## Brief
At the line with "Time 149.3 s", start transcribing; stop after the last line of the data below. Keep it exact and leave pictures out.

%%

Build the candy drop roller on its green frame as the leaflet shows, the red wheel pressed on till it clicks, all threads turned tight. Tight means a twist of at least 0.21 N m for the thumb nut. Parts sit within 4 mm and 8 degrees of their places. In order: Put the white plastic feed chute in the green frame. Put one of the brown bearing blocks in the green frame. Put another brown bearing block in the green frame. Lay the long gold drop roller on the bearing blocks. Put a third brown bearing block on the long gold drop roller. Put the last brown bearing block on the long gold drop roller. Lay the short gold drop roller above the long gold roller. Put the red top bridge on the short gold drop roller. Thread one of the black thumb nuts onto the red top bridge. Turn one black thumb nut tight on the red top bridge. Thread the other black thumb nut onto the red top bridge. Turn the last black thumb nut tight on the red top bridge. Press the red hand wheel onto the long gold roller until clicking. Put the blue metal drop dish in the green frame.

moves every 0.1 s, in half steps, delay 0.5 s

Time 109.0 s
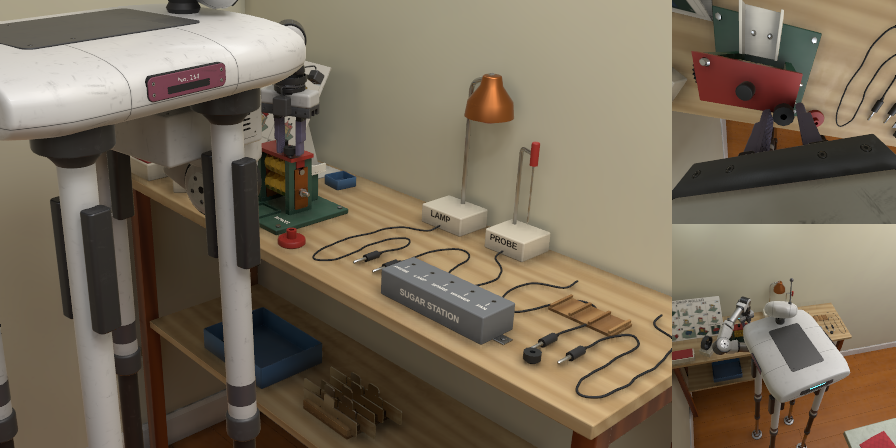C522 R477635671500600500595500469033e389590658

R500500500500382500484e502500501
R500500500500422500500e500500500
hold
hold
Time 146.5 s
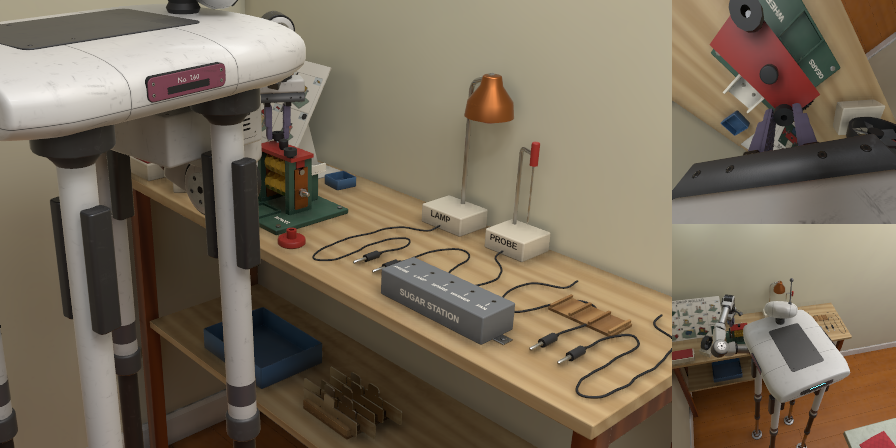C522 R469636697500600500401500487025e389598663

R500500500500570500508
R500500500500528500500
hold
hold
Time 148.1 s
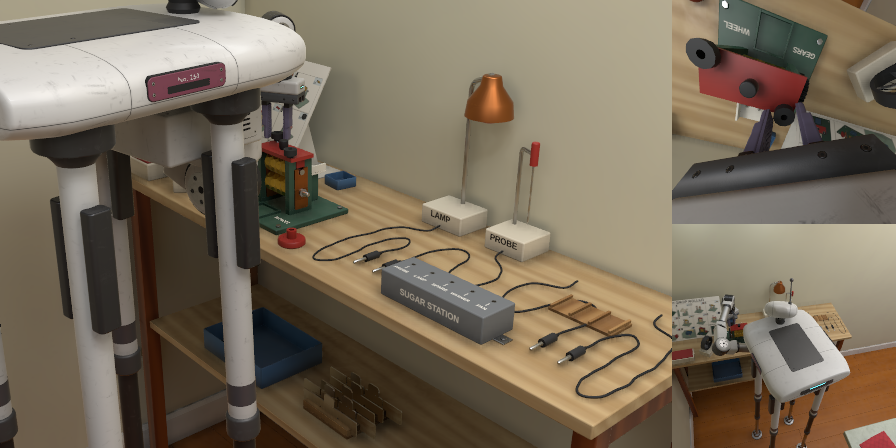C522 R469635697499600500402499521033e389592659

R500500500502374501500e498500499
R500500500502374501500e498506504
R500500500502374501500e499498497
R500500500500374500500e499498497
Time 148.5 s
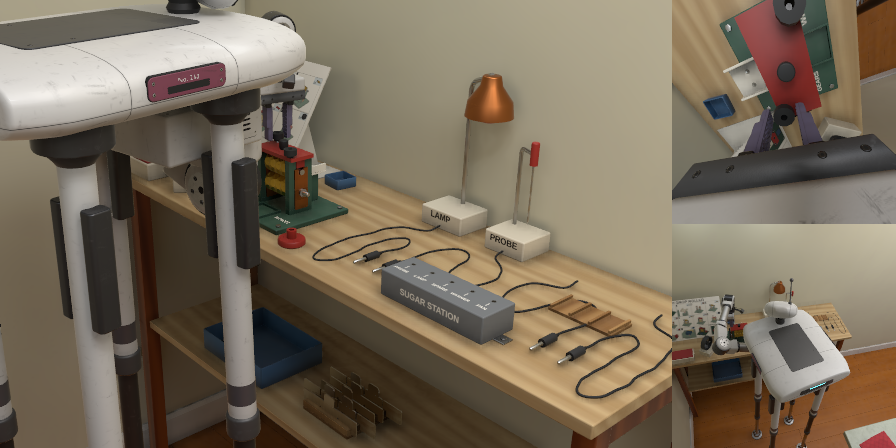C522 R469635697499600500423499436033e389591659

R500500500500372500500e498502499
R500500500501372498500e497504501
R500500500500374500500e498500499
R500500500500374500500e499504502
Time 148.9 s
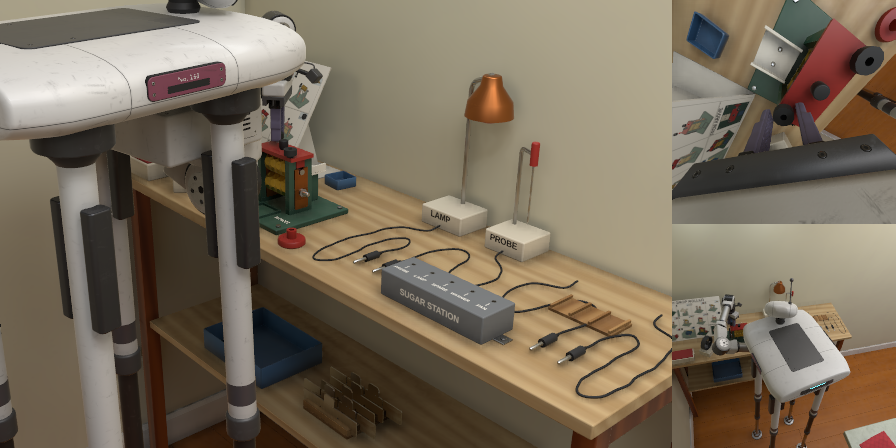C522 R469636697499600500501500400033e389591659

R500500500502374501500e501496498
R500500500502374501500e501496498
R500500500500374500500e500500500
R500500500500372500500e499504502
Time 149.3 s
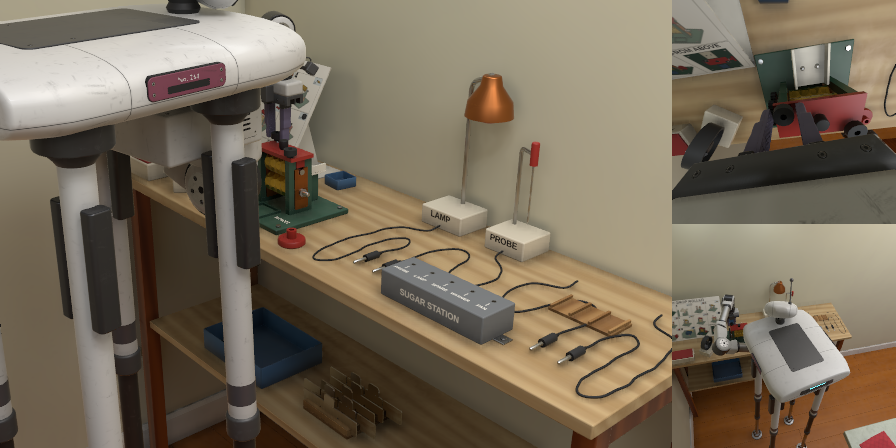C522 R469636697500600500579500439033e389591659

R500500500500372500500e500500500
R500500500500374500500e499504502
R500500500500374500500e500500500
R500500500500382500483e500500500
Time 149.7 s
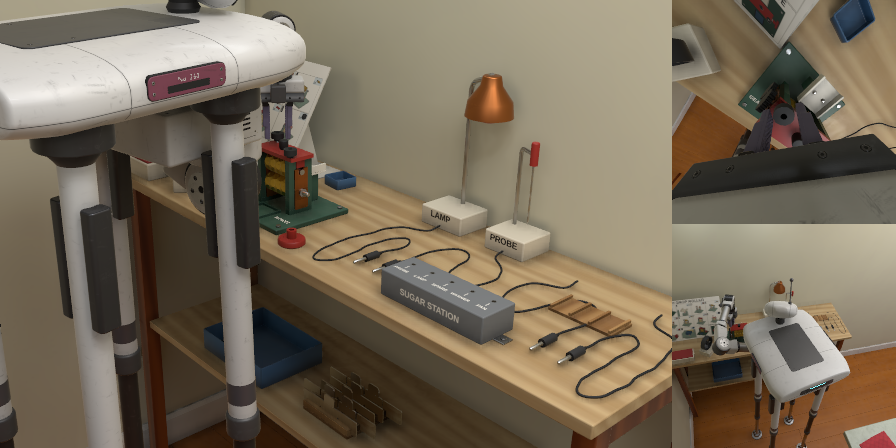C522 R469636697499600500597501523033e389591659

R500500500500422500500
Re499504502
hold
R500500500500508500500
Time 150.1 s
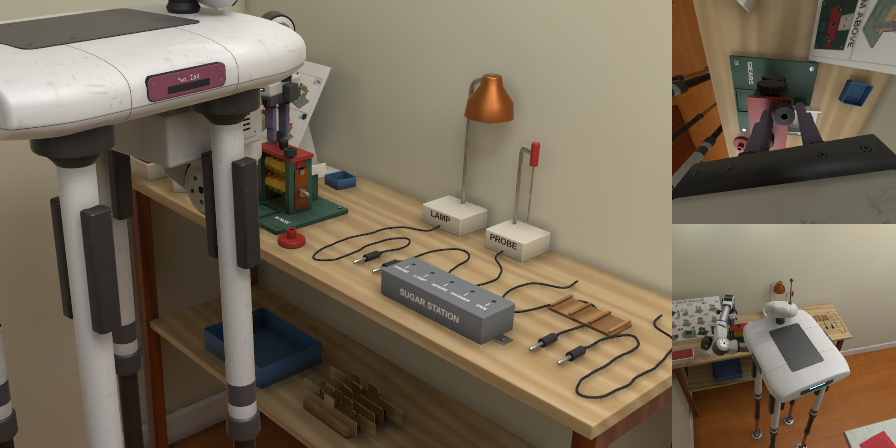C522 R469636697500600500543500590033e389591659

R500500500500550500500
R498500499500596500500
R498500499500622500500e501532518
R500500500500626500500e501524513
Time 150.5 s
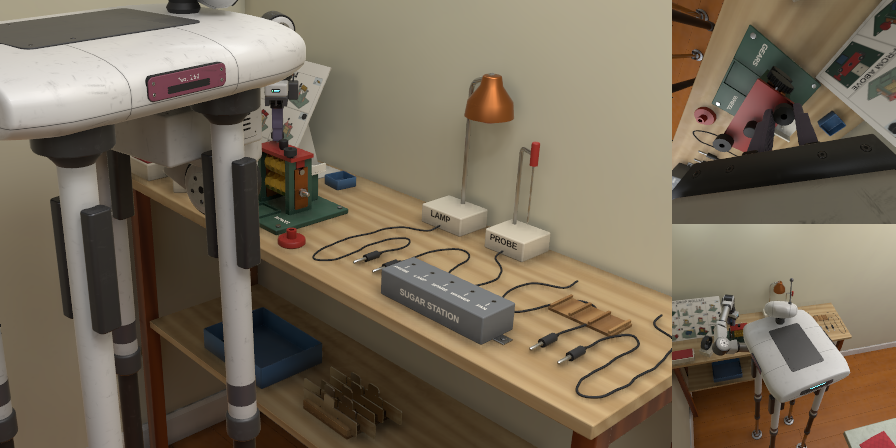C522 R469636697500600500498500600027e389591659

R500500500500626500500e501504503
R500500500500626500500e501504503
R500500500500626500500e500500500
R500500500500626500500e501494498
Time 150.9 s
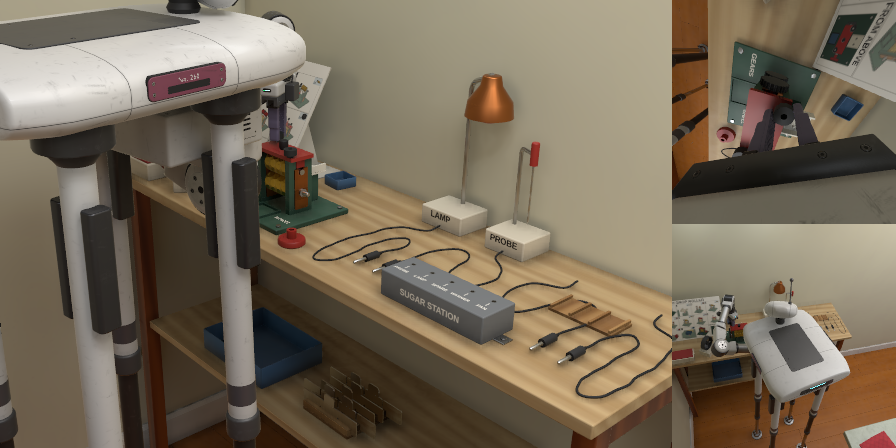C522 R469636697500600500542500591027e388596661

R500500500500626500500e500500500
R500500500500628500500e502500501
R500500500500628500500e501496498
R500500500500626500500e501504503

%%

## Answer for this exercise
Time 149.3 s
C522 R469636697500600500579500439033e389591659

R500500500500372500500e500500500
R500500500500374500500e499504502
R500500500500374500500e500500500
R500500500500382500483e500500500
Time 149.7 s
C522 R469636697499600500597501523033e389591659

R500500500500422500500
Re499504502
hold
R500500500500508500500
Time 150.1 s
C522 R469636697500600500543500590033e389591659

R500500500500550500500
R498500499500596500500
R498500499500622500500e501532518
R500500500500626500500e501524513
Time 150.5 s
C522 R469636697500600500498500600027e389591659

R500500500500626500500e501504503
R500500500500626500500e501504503
R500500500500626500500e500500500
R500500500500626500500e501494498
Time 150.9 s
C522 R469636697500600500542500591027e388596661

R500500500500626500500e500500500
R500500500500628500500e502500501
R500500500500628500500e501496498
R500500500500626500500e501504503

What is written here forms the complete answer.